Christianity and the Korean Independence Movement, 1895-1945

Christianity and the Korean Independence Movement, 1895-1945
| Part II of a Korean Christian Series

The arrival and early growth of Christianity in Korea, described in Part I, coincided with the fall of Korea to the Empire of Japan and the emergence of a Korean independence movement. The first generation of Korean Christians became the main leaders of the independence movement, and they established a connection between Korean national identity and Christianity that has continued into the 21st Century.

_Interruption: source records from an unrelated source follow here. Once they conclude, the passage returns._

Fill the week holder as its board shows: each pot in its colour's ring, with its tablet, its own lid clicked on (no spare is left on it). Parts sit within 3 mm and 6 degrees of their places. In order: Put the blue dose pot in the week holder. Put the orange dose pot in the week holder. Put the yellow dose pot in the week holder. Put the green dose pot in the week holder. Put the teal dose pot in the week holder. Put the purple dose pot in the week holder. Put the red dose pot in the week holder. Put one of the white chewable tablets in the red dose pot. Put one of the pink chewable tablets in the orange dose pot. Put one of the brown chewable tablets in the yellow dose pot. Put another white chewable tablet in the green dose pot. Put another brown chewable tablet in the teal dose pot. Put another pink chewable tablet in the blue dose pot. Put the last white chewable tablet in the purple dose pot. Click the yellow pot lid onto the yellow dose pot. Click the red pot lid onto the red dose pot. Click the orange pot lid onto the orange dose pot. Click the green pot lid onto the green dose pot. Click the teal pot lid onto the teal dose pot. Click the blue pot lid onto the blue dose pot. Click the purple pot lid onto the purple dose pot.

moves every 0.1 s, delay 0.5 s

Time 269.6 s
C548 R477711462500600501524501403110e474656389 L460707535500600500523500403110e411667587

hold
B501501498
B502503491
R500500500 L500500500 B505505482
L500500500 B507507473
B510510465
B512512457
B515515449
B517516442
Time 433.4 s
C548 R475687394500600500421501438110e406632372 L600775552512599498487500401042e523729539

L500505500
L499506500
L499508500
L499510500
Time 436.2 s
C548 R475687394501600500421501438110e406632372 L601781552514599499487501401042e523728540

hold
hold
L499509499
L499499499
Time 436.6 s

Often called “the hermit kingdom” by Americans unfamiliar with the country, Korea in the late 19th Century was in reality reaching out to the United States and striving to follow American examples in order to modernize the country and preserve its independence against colonization by the Empire of Japan. The kingdom of Korea established its first modern diplomatic relationship with the United States in 1882, attempting to secure U.S. military and diplomatic support against threats to its sovereignty. The U.S. government declined to become involved, and Japan took over Korea in 1905 after successful wars against China in 1894-95 and Russia in 1904-05. As the kingdom fell apart, many Koreans embraced Christianity and American ideas as ways to bring their nation into the modern world and save it from extinction.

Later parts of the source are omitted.